TORONTO, Dec. 21, 2022 /PRNewswire/ - EQB Inc. ("EQB" or the "Company") (TSX: EQB) (TSX: EQB.PR.C) announced today that it has filed, and the Toronto Stock Exchange ("TSX") has approved, notice of EQB's intention to renew its normal course issuer bid (the "NCIB") for Common Shares (the "Common Shares") and its Non-Cumulative 5-Year Rate Reset Preferred Shares, Series 3 (the "Preferred Shares" together with the Common Shares, the "Shares").

EQB Inc. Logo (CNW Group/EQB Inc.)

The Company intends to purchase a maximum of 1,150,000 Common Shares and 288,680 of its Preferred Shares under the terms of the NCIB, representing, respectively, approximately 3.8% and 10% of the public float of such shares.

As at December 9, 2022, there were 37,515,884 Common Shares issued and outstanding and the public float was 30,257,982 Common Shares and 2,911,800 Preferred Shares were issued and outstanding and the public float was 2,886,800 Preferred Shares, calculated in accordance with the rules of the TSX.  

Purchases under the renewed NCIB may commence on December 23, 2022 and continue until December 22, 2023, when the NCIB expires, or on such earlier date as the NCIB is complete. The actual number of Shares purchased under the NCIB and the timing of any such purchases will be at the Company's discretion. Subject to the TSX's block purchase exception, on any trading day purchases under the NCIB will not exceed 17,117 Common Shares and 1,000 Preferred Shares, based on an average daily trading volume of the Common Shares and Preferred Shares from June 1, 2022 to November 30, 2022 of 68,471 and 1,261 shares respectively (rounding down and determined in accordance with TSX polices).  

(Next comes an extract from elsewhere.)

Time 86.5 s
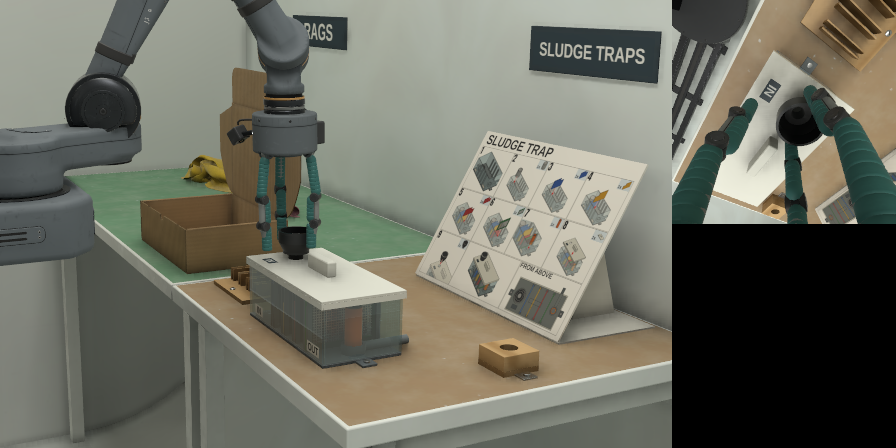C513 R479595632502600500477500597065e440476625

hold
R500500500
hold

The purchases made by EQB will be implemented through the facilities of the TSX, and through alternative Canadian trading systems, in accordance with TSX rules. Any Shares purchased by the Company will be cancelled.  

The Company's board of directors has authorized the NCIB because it believes that, from time to time, the market price of Shares may be such that their purchase may be an attractive and appropriate use of corporate funds. The NCIB will provide the Company with additional flexibility to manage capital and generate value for shareholders. Decisions regarding the timing of future purchases of Shares will be based on market conditions, share price and other factors. Although EQB has a present intention to acquire its Shares pursuant to the NCIB, EQB will not be obligated to make any purchases and purchases may be suspended at any time.  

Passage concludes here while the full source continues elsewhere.